In a collection of identical atoms, it's not possible for us to distinguish between them. This also applies to their electrons. This is true whether or not the atoms are cold enough to be in a BEC state.

Now the rules of QM state that when you have identical particles (electrons or atoms) you have to symmetrize over them. Thus a literal answer to your question "But what about the electrons or other fermions of the BEC atoms? Are they in the same state?" is "Yes, they're in the same state but this doesn't have anything to do with the BEC state.
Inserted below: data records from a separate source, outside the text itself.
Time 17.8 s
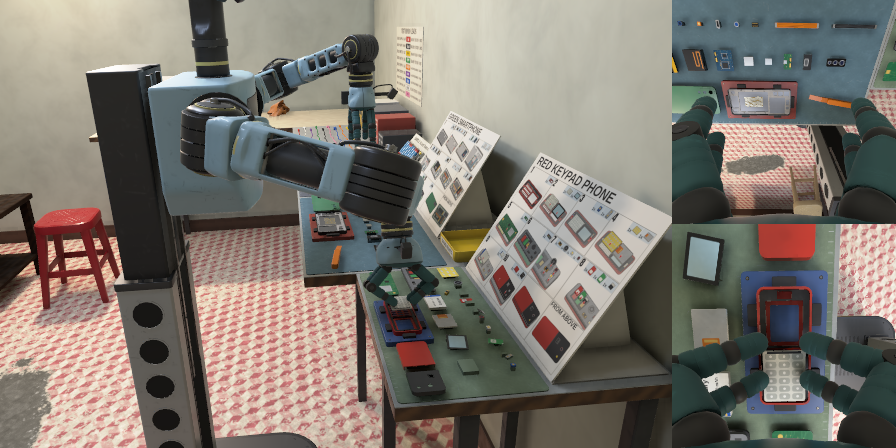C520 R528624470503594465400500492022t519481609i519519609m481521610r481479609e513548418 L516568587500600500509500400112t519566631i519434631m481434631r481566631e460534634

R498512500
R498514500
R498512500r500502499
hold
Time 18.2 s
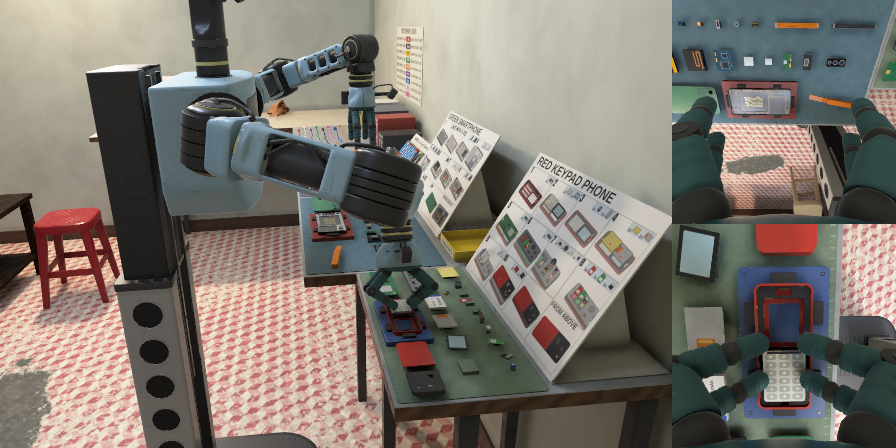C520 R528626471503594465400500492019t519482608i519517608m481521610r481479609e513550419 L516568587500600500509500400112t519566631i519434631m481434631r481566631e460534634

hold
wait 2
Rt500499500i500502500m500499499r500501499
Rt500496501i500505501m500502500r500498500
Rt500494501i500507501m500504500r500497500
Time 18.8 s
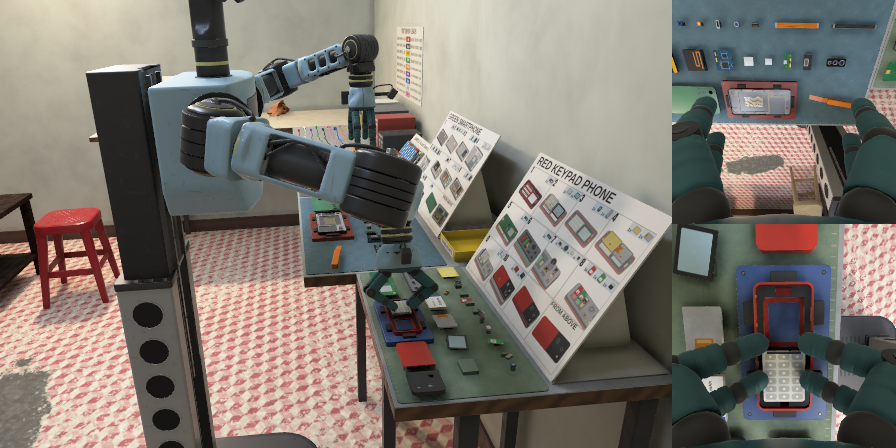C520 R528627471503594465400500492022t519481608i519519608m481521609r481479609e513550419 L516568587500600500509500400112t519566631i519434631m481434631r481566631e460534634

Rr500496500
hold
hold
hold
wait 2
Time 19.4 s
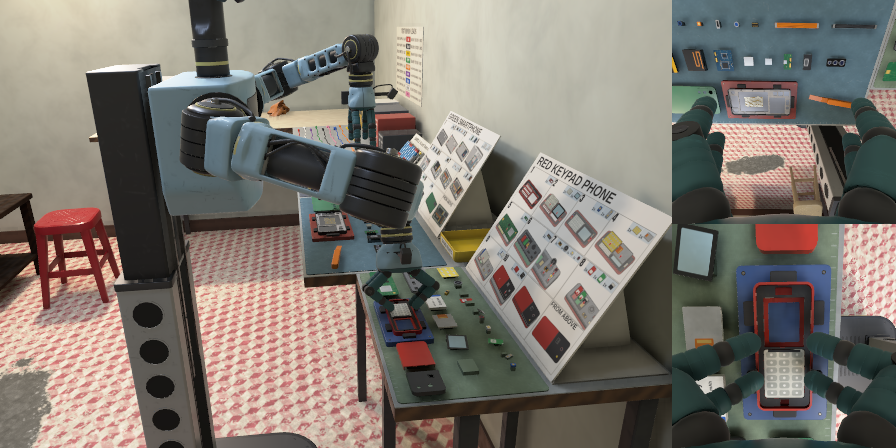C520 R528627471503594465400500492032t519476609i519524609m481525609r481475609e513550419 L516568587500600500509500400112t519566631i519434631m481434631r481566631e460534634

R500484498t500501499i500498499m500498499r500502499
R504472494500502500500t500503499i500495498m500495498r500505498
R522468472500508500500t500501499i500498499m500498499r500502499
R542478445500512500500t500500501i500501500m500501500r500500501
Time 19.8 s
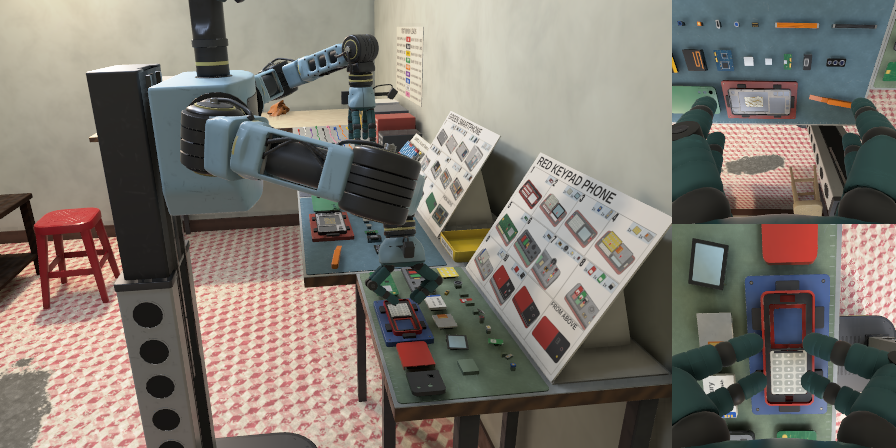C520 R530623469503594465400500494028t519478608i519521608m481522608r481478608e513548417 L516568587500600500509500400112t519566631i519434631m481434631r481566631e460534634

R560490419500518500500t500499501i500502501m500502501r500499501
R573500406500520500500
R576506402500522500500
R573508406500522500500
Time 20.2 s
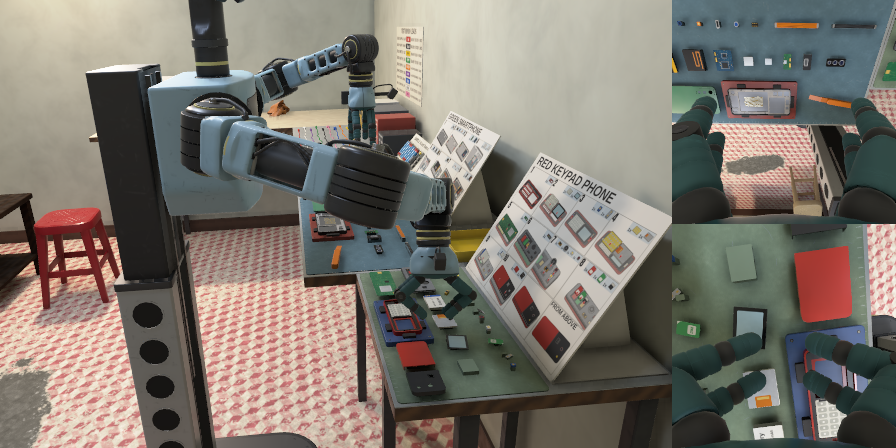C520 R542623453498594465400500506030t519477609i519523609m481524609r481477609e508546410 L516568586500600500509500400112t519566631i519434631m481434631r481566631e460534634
Your second question: "Do electrons of one atom interact with those of another?" can be answered similarly. If you consider the electrons as identical particles which must be symmetrized over, then it is impossible to distinguish one electron from the other. Therefore they must all be in the same state. So anything you do to "one" electron will effect all of them. Therefore they do interact; their waveforms are shared.


Now let's be more specific about your questions in terms of the nature of the BEC state. Consider just a single atom. It is described by a wave function. As the atom is placed in a cooler environment it loses energy. This loss of energy changes the shape of the wave function. It makes the wave function bigger. The wavelength for the wave function of a gas atom is called the "Thermal de Broglie wavelength". The formula is:
$$\lambda_T = \frac{h}{\sqrt{2\pi m k T}}$$
where $h$ is the Planck constant, $k$ is the Boltzmann constant, $T$ is the temperature, and $m$ is the mass of the gas atom.

The thing to note about the above formula is that as the temperature gets lower, the wavelength $\lambda_T$ gets bigger. When you reach the point that the wavelengths are larger than the distances between atoms, you have a BEC. The reference book I've got is "Bose-Einstein Condensation in Dilute Gases" by C. J. Pethick and H. Smith (2008) which has, on page 5:

"An equivalent way of relating the transition [to BEC] temperature to the particle density is to compare the thermal de Broglie wavelength $\lambda_T$ with the mean interparticle spacing, which is of the order $n^{-1/3}$. ... At high temperatures, it is small and the gas behaves classically. Bose-Einstein condensation in an ideal gas sets in when the temperature is so low that $\lambda_T$ is comparable to $n^{-1/3}$."

When the wavelengths are longer than the inter-particle distances, the combined wave function for the atoms (which one must symmetrize by the rules of QM) becomes "coherent". That is, one can no longer treat the wave functions of different atoms as if they were independent.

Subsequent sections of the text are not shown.